There was a pause in which Gay kicked off her slippers and sat absently gazing at them, while Lloyd tied the ribbons which fastened the lace in the collar of her dainty gown. Again it was Gay who spoke first.
"Doesn't it seem queer to think of Allison's being engaged? It is such a little while since we were all school girls together. Nobody knows whose turn will come next.

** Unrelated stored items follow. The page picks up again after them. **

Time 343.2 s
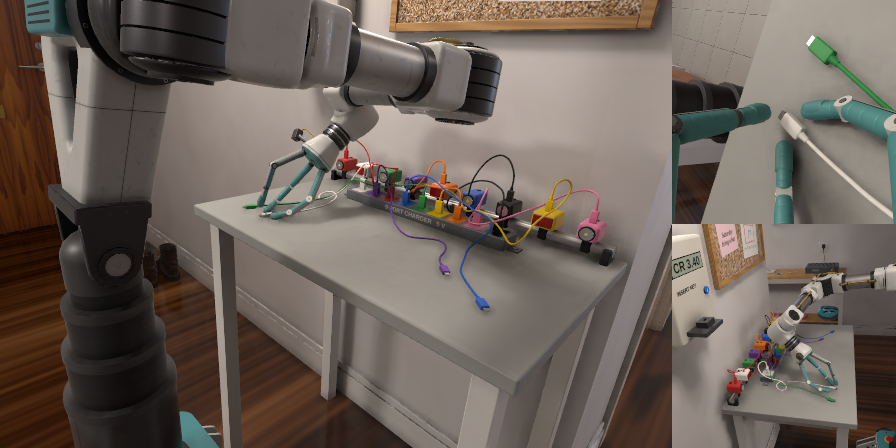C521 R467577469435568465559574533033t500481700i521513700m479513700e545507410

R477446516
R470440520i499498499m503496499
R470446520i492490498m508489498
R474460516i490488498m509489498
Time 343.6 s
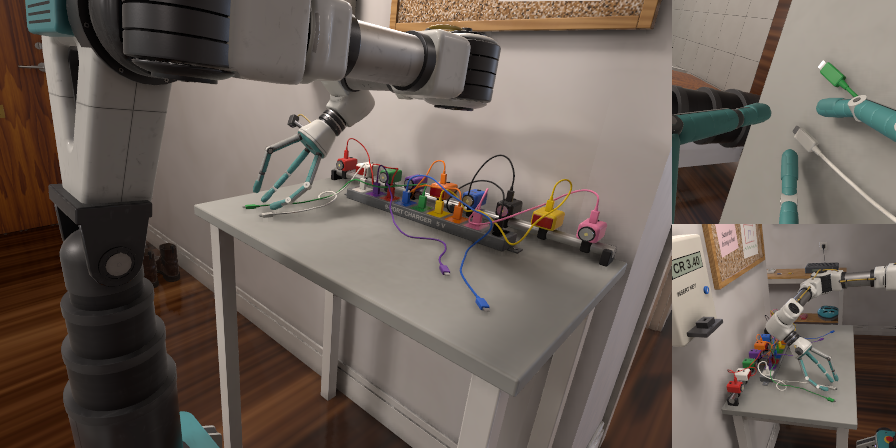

It makes me feel like a soldier on a battle field—comrades being shot down all around you right and left and you never knowing how soon it'll be your turn to fall. It's awful! Lloyd, what's become of that boy out in Arizona, the one who sent you those orange-blossoms in Joyce's letter when I was here before? He was best man at Eugenia Forbes' wedding."
"Oh, you mean Phil Tremont!" answered Lloyd placidly, without the conscious blush that Gay had expected to see. "He is out West again, doing splendidly, Eugenia writes."
"I thought you wrote to him yourself."
Lloyd, stooping to pick up her dress and hang it over a chair, did not see with what keen interest Gay watched her as she questioned.
"Oh, we still keep up a sawt of hit and miss correspondence. He writes every few weeks and I manage to reply once in two months or so. It's dreadfully uphill work for me to write to people whom I nevah see. It's been two yeahs since he was heah, and I nevah know what he'll be interested in."
"I suppose it's easier writing to some one you've known all your life, like Malcolm MacIntyre for instance. I'm so sorry he and Keith are abroad this summer."